Huxley's interest in education pushed it further than school and university classrooms; he made a concerted effort to reach young adults of all sorts: after all, he was largely self-educated. His lecture courses for working men were published later in the decade, and there was the use he made of journalism, partly to make money but mostly to reach the educated public. For the bulk of his adult life, he wrote for periodicals: the Westminster Review, the Saturday Review, the Reader, the Pall Mall Gazette, Macmillan's Magazine. German science education was still ahead of time, but Victorian readers could still have the opportunity to find out what was going on by reading periodicals and using lending libraries to find out what was going on by the time.

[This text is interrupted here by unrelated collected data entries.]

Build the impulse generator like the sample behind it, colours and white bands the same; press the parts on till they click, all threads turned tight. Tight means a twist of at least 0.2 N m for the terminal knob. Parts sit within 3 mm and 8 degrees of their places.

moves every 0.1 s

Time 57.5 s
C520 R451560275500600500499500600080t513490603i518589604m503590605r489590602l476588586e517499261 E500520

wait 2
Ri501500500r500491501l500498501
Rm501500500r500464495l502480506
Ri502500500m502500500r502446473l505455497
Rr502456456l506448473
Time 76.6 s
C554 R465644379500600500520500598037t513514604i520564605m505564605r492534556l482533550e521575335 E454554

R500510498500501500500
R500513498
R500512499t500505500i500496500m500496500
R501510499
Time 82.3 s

Huxley, the Principal of the South London Working Men's College in Blackfriars Road, was born in 1868. Wm., a portmanteau employee, was bringing the warm spirit. Rossiter, who did the bulk of the work, was the primary beneficiary, but the funds were mainly funded by F.D. The Christian Socialists of Maurice. This was a bargain for a course and a penny for a Huxley lecture; the college's free library was also an innovation that was widely copied. Huxley believed, as well as others, that the men who attended were as good as any country squire.

The method of printing his more popular lectures in periodicals that were not available to the general public was highly fruitful. "The Physical Basis of Life" was a lecture delivered in Edinburgh on November 8, 1868, providing a good example. The central point of the investigation, although not more than "the product of the molecular forces of the protoplasm that displays it," the audience was stunned, but it was nothing more than "the manifestation of the protoplasm's display"—not much more than the uproar when it was announced in the Fortnightly Review in February 1869. "No article that had appeared in any periodical for a decade caused such a stir," editor John Morley wrote. Protoplasm became a household word when it was reprinted seven times, and Punch introduced 'Professor Protoplasm' to his other soubriquets.

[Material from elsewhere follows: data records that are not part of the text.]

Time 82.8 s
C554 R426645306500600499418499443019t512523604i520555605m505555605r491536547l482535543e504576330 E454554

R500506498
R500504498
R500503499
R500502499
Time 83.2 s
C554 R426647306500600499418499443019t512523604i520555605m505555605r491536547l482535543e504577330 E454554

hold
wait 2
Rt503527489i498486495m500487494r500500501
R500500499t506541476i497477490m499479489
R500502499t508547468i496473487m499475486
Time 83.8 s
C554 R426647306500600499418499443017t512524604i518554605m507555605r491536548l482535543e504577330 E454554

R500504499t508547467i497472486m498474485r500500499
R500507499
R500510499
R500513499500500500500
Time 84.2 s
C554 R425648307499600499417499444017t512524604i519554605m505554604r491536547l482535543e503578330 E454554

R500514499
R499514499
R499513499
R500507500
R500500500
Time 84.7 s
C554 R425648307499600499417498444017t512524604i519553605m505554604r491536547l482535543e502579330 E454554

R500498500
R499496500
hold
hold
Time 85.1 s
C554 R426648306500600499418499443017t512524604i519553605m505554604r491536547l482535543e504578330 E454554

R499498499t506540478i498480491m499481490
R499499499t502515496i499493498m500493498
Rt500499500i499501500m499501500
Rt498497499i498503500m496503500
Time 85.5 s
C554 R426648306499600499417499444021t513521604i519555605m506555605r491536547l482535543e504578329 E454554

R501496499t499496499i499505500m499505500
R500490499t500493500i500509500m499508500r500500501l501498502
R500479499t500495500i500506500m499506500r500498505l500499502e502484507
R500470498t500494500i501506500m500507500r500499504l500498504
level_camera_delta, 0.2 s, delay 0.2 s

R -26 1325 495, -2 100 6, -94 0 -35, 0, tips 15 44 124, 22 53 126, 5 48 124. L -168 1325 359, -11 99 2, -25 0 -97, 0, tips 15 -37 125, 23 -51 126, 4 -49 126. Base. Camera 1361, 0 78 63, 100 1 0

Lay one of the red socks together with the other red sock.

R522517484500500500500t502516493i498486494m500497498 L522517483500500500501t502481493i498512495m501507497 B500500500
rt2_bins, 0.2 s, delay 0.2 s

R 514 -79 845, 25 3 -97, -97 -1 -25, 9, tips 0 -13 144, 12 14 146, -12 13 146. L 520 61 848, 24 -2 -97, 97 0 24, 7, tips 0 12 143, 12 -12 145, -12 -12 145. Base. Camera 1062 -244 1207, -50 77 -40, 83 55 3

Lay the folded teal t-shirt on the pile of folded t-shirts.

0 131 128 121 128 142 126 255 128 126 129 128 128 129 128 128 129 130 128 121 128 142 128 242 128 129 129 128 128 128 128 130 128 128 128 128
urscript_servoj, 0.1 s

The topic had been ignited by Huxley's discovery of cytoplasmic streaming in plant cells, which is certainly a dazzling sight. Huxley's argument that this activity should not be explained by words such as vitality should not be explained by numbers such as vitality, but that the operation of its constituent chemicals was surprising and surprising. We may want to explore what cells do today, but little of this was known in the nineteenth century.

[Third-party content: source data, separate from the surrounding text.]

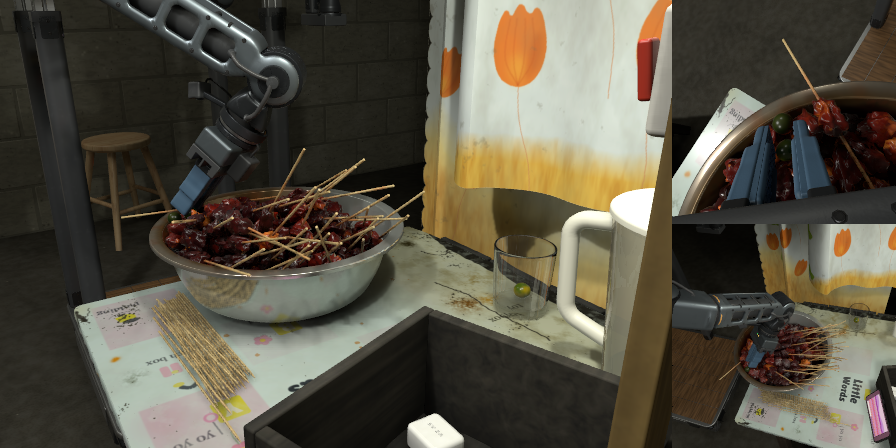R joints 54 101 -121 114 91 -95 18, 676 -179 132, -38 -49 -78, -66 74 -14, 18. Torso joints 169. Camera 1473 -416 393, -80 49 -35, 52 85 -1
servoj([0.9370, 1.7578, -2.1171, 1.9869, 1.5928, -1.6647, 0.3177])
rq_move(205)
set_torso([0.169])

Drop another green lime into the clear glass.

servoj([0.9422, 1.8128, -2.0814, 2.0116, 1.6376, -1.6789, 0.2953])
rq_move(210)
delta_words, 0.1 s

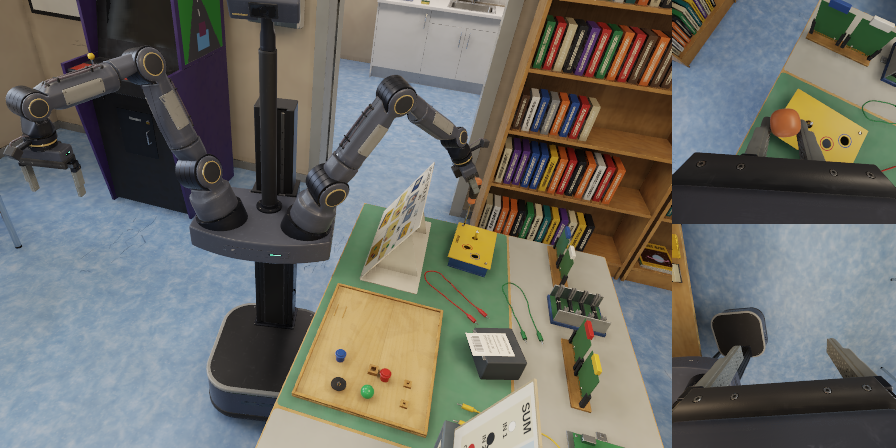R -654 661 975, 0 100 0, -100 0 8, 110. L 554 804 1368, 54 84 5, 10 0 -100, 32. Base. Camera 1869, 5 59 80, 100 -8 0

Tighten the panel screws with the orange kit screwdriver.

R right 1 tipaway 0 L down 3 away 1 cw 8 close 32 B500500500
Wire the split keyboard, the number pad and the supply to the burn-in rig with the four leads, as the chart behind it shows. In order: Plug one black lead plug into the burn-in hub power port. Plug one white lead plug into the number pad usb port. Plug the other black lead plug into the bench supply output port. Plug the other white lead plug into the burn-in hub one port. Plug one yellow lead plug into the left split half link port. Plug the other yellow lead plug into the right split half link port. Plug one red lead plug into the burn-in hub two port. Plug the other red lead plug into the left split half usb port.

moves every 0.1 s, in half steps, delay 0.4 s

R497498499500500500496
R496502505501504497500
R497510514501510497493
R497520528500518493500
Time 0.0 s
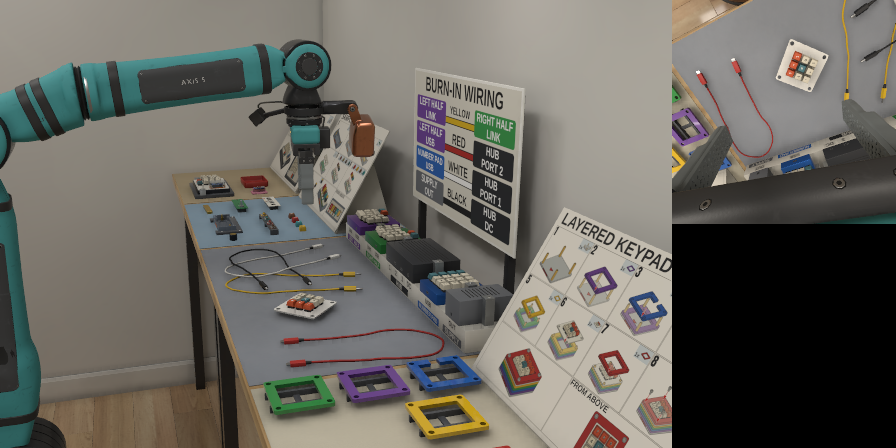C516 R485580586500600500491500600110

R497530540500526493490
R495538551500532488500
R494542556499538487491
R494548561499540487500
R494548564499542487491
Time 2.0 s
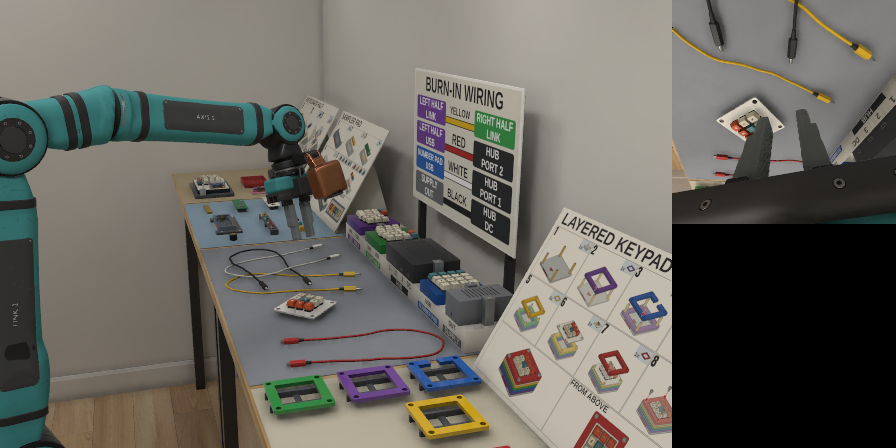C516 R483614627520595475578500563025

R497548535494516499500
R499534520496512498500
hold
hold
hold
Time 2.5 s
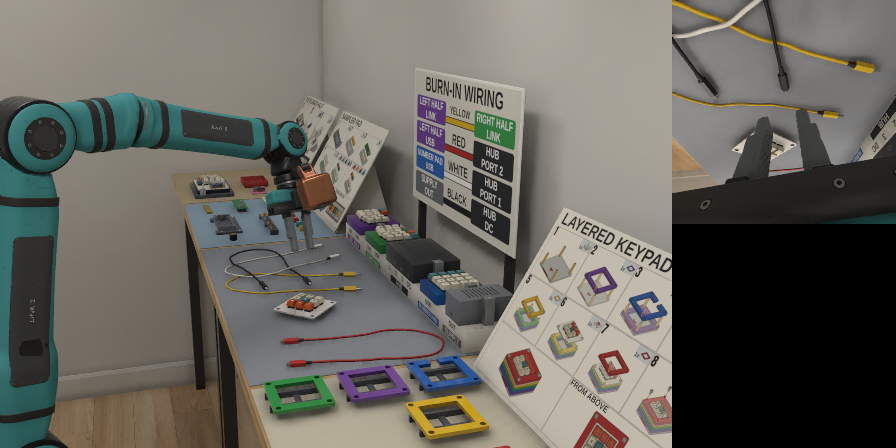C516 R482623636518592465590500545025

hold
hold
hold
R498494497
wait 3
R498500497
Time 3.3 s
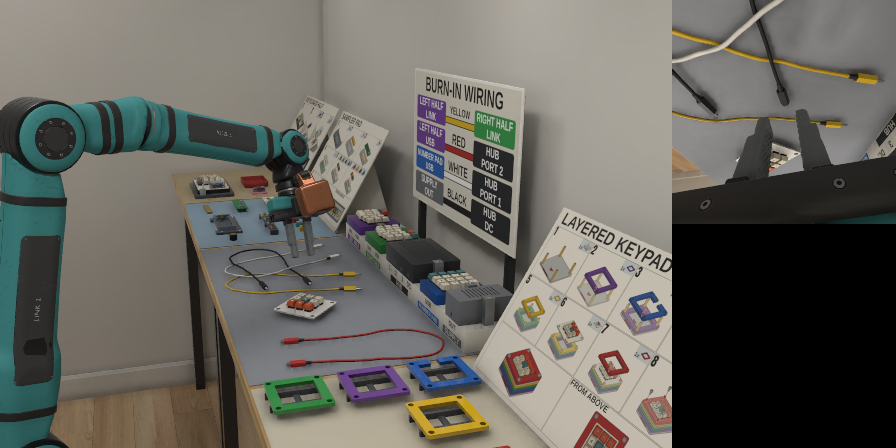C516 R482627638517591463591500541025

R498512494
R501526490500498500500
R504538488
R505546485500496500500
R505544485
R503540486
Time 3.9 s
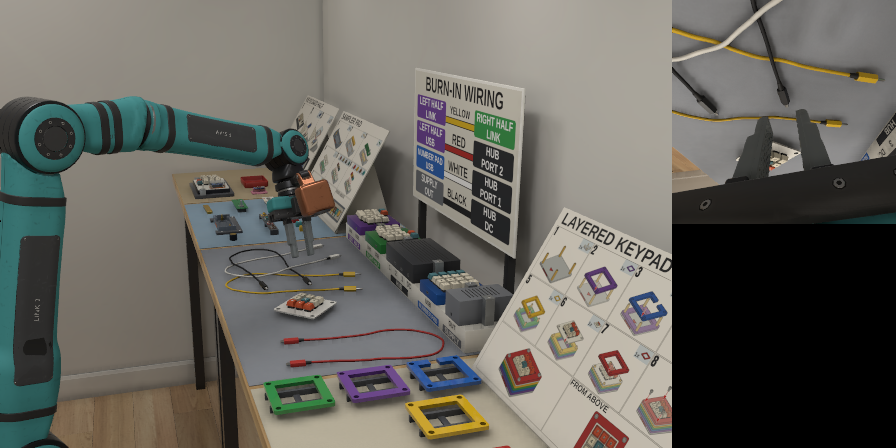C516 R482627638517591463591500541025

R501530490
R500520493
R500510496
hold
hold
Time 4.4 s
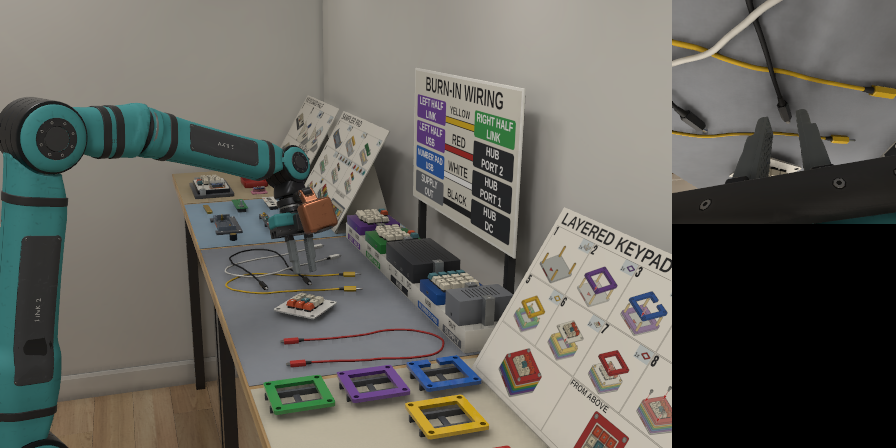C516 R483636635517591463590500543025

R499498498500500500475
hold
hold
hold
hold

"Comte's philosophy [is just] Catholicism minus Christianity," Huxley said as the Archbishop of York thought this 'new philosophy' was based on Auguste Comte's positivism) "Comte's philosophies [is just] Catholicism minus Christianity." (Huxley, 1893 vol. 1 of Collected Essays Methods & Results 156). With M. Comte in the chair of St Peter, a later version of the saints' names changed, it was "completely Popery." (lecture on Positive Thinking Huxley, 1870) [Scientist Huxley's The scientific aspects of positivism Huxley's 1870 Lay Sermons, Addresses, and Reviews (p. 149). Huxley's dismissal of positivism caused it to fall apart in Britain, and Comte's theories were sorely lacking in the United Kingdom.